I remain uncertain about whether we have identified a principle difference
in approaches
to generalization and development in educational settings that is brought
forward by
Jurow's article.
mike
On 6/1/05, mktostes <mktostes@uol.com.br> wrote:
>
> Epilinguistic activities are actions taken in interactional processes
> that result from a reflection that takes the very expressive resources as
> their object. According to Geraldi, who doesn't agree with A. Culioli that
> epilinguistic activities are unconscious (and I'm going to try a rough
> translation to English now):
>
> "We could characterize the epilinguistic activities as activities that,
> being conscious or not, taking the expressions used as objects, suspend the
> treatment of the theme being developed by the interlocutors to reflect about
> the very expressive resources they are using. Those would be operations that
> would be manifested in negotiation of meaning, hesitations,
> self-corrections, reelaboration, long pauses, repetitions, anticipations,
> lapses, etc. and that are always present in verbal activities, and that have
> been studied in language acquisition processes as well as in the processes
> of language reconstruction by aphasic subjects (cf. De Lemos, 1982; Coudry,
> 1988; Coudry & Morato, 1988) "
>
> And I add that those can also be used by researches investigating second
> language acquisition.
>
> Epilinguistic activities can be related to structural aspects of the
> language or more discursive aspects such as inquiring why the person doesn't
> want to participate in the conversation; when you demand someone to answer a
> question or when you suspend the treatment of one topic to say something
> else.
>
> Geraldi states that in every linguistic action there are actions of
> reflection on language; it is constant in interactive processes. Therefore,
> there are actions that we make with the language, actions made over the
> language and language actions. That's the distinction among linguistic,
> epilinguistic and metalinguistic activities.
>
> I hope it helps. And then, again, I guess that once we start
> learning/using language, we get contaminated and suffer from the condition
> of reflecting over language itself, even when we do not realize we are doing
> it, such as children playing with sounds. Epi comes from Greek and means
> 'on', 'upon' (amongst other meanings).
>
> Karin Quast
>
> GERALDI, J. W. Portos de Passagem. SP: Martins Fontes, 1991. (Brazil)

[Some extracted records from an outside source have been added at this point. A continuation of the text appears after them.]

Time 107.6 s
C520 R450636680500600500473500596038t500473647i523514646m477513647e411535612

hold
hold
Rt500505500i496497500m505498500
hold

> ------------------------------
>
> *De:* Ana Marjanovic-Shane [mailto:ana@zmajcenter.org]
> *Enviada em:* terça-feira, 31 de maio de 2005 17:18
> *Para:* xmca@weber.ucsd.edu
> *Assunto:* Re: Generalizing in Interaction
>
> Fascinating.
>
> I need more clarification on epilinguistic and its analogy with
> "epidemic". While I understand, or I think I understand what is "epidemic"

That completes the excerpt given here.